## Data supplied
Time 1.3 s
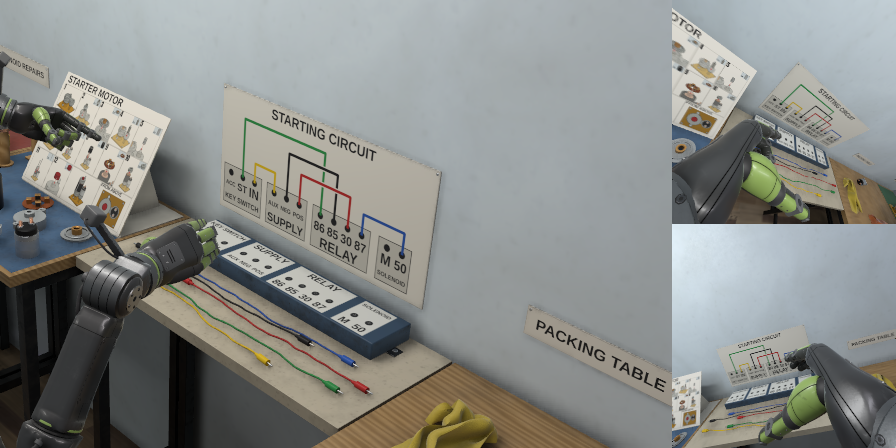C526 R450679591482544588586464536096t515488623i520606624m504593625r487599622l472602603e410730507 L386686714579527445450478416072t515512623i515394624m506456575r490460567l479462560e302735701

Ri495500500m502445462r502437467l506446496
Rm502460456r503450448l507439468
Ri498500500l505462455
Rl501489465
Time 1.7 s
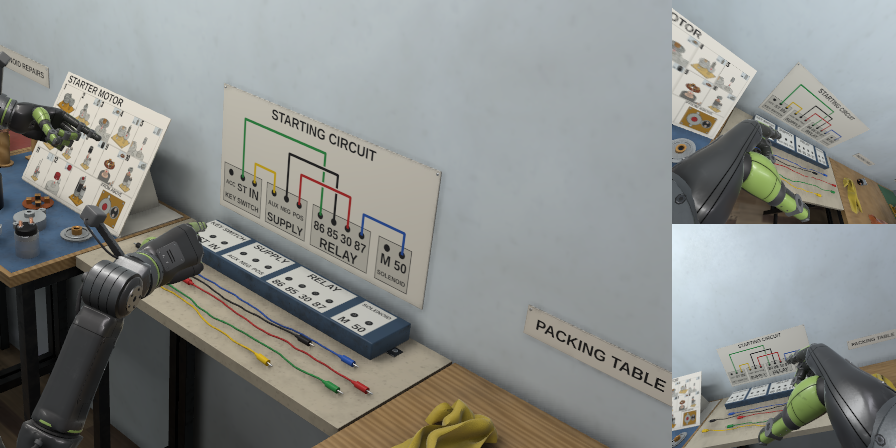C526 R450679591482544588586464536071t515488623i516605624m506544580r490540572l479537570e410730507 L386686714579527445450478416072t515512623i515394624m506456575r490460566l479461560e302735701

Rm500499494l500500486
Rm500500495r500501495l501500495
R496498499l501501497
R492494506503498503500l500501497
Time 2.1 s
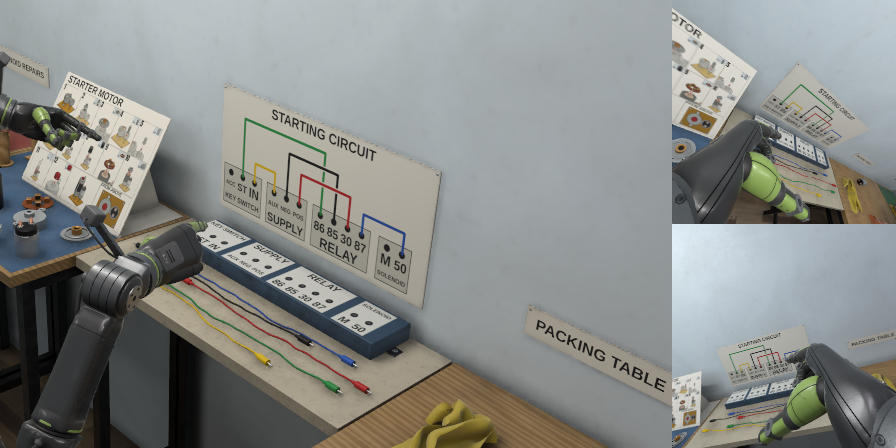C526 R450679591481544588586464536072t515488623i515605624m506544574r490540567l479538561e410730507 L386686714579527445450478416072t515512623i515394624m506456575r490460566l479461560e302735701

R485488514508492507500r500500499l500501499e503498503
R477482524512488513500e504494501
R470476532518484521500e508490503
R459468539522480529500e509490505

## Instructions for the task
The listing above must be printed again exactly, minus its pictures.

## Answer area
Time 1.3 s
C526 R450679591482544588586464536096t515488623i520606624m504593625r487599622l472602603e410730507 L386686714579527445450478416072t515512623i515394624m506456575r490460567l479462560e302735701

Ri495500500m502445462r502437467l506446496
Rm502460456r503450448l507439468
Ri498500500l505462455
Rl501489465
Time 1.7 s
C526 R450679591482544588586464536071t515488623i516605624m506544580r490540572l479537570e410730507 L386686714579527445450478416072t515512623i515394624m506456575r490460566l479461560e302735701

Rm500499494l500500486
Rm500500495r500501495l501500495
R496498499l501501497
R492494506503498503500l500501497
Time 2.1 s
C526 R450679591481544588586464536072t515488623i515605624m506544574r490540567l479538561e410730507 L386686714579527445450478416072t515512623i515394624m506456575r490460566l479461560e302735701

R485488514508492507500r500500499l500501499e503498503
R477482524512488513500e504494501
R470476532518484521500e508490503
R459468539522480529500e509490505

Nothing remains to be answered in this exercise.